We call this the seasoning effect, by analogy with cooking: salt is a tiny fraction of a dish's ingredients by weight, but removing it destroys the result. The latent SSM provides a structural signal that the surface decoder has learned to depend on absolutely. Without it, the Transformer's representations become incoherent: not slightly worse, but catastrophically nonfunctional.
5. Why Explicit Separation Works
The key design principle is not simply “add an SSM alongside a Transformer.” It is the explicit separation of training objectives and gradient paths. The surface decoder is trained by token prediction loss. The latent SSM is trained by CPC loss. The regime layer is trained by changepoint and diversity losses. The memory is trained through chunked read write gradient bridging. Each component has its own learning signal, and gradient isolation prevents the dominant token loss from overwhelming the auxiliary objectives.
This separation is what enables the components to develop complementary representations rather than collapsing to redundancy. The SSM is not trying to minimize token prediction loss directly; it is trying to predict future decoder states. The regime layer is not trying to minimize perplexity; it is trying to identify coherent segments. Each component solves its own problem, and the fusion layer learns to combine their outputs in a way that serves the overall objective.
6. Implications for Language Model Design
The surface latent decomposition suggests a broader design principle: language models may benefit from explicitly representing distinct types of structure through dedicated subsystems, rather than forcing a single representation to encode everything. The current single stream paradigm succeeds because Transformers are powerful enough to implicitly learn multiple timescales of representation within a single vector. But “powerful enough” is not the same as “optimal.”
The explicit separation in LOLM achieves 52% lower perplexity than Pythia-410M with 26% fewer parameters at 304M, and 15% lower perplexity than a controlled baseline at 1.57B. These gains come precisely from giving each type of structure its own pathway and its own training signal.

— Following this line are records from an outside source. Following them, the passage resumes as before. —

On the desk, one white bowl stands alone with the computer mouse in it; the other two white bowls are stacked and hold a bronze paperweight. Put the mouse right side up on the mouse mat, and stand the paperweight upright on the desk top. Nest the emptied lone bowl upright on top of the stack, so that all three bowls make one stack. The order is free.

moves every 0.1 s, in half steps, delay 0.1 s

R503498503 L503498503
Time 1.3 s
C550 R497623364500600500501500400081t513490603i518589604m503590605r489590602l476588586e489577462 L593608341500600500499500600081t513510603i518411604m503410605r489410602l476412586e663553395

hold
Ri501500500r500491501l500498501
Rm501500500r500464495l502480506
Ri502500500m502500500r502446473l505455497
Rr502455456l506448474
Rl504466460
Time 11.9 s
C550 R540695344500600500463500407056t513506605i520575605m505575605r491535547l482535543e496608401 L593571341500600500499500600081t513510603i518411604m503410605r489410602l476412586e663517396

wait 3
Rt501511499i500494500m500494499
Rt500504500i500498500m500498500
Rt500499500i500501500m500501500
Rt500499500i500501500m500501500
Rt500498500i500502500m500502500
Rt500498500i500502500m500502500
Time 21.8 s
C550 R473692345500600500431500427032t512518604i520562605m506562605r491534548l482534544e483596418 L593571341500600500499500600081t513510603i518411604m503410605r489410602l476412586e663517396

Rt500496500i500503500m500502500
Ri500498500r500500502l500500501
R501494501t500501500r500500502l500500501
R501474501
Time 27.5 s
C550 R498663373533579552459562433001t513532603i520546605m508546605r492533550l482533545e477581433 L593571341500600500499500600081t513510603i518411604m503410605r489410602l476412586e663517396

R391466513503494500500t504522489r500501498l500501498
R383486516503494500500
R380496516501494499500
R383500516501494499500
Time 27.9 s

The most compelling evidence that this matters is the dependency inversion. If the surface decoder could implicitly capture everything the latent SSM captures, removing the SSM at inference time would cause only moderate degradation. Instead, it causes complete collapse. The latent stream is carrying information that the surface stream cannot reconstruct from its own representations. Explicit separation didn't just improve efficiency. It enabled the model to learn representations that were previously inaccessible.
7. Conclusion
Language has structure at multiple timescales, from individual token statistics to document level discourse patterns. Standard language models compress all of this into a single representation stream. LOLM demonstrates that explicitly separating surface and latent representations, training them with dedicated objectives, and combining them through a learned gate produces models that are more efficient, more capable, and internally organized in ways that single stream models are not. The finding that the minority latent stream is more structurally essential than the majority surface stream challenges the assumption that language modeling is primarily a surface level prediction task. It suggests that the hidden structure of language (the patterns that persist below the level of individual tokens) may be more fundamental to model quality than we previously understood.